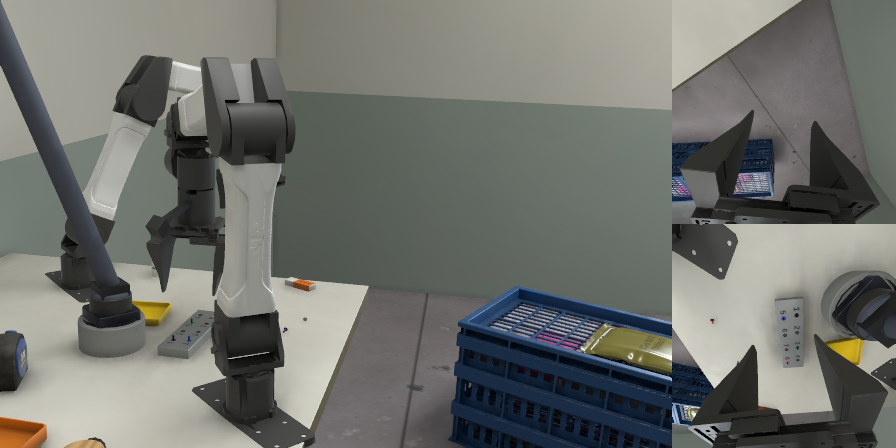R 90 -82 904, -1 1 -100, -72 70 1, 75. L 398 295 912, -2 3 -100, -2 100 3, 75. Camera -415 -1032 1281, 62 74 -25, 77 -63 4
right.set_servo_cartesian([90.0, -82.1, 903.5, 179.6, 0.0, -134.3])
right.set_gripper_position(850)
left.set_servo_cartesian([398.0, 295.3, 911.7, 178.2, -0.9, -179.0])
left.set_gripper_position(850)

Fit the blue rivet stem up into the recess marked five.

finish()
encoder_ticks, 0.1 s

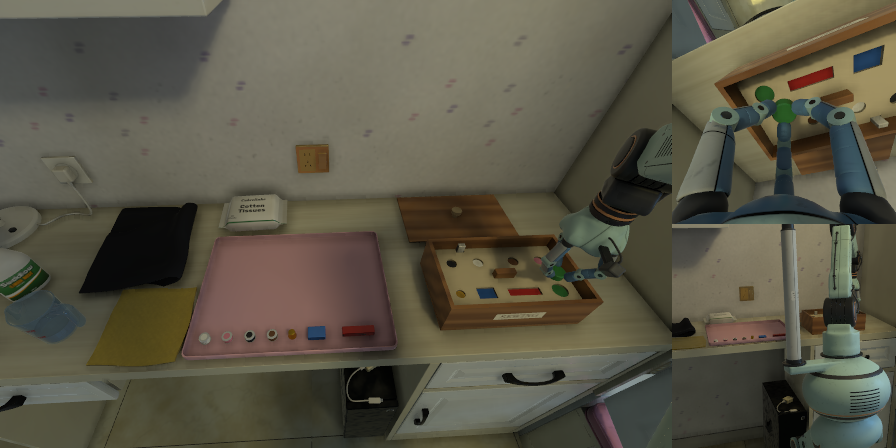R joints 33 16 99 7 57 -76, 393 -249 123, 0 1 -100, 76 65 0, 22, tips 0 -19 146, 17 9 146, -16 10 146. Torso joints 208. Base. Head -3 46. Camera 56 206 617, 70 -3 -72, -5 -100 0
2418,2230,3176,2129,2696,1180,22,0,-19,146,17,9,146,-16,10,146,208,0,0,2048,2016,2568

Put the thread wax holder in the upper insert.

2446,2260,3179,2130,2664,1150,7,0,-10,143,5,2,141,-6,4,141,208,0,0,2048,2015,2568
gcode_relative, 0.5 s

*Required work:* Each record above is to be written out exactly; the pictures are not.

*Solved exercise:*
R 90 -82 904, -1 1 -100, -72 70 1, 75. L 398 295 912, -2 3 -100, -2 100 3, 75. Camera -415 -1032 1281, 62 74 -25, 77 -63 4
right.set_servo_cartesian([90.0, -82.1, 903.5, 179.6, 0.0, -134.3])
right.set_gripper_position(850)
left.set_servo_cartesian([398.0, 295.3, 911.7, 178.2, -0.9, -179.0])
left.set_gripper_position(850)

Fit the blue rivet stem up into the recess marked five.

finish()
encoder_ticks, 0.1 s

R joints 33 16 99 7 57 -76, 393 -249 123, 0 1 -100, 76 65 0, 22, tips 0 -19 146, 17 9 146, -16 10 146. Torso joints 208. Base. Head -3 46. Camera 56 206 617, 70 -3 -72, -5 -100 0
2418,2230,3176,2129,2696,1180,22,0,-19,146,17,9,146,-16,10,146,208,0,0,2048,2016,2568

Put the thread wax holder in the upper insert.

2446,2260,3179,2130,2664,1150,7,0,-10,143,5,2,141,-6,4,141,208,0,0,2048,2015,2568
gcode_relative, 0.5 s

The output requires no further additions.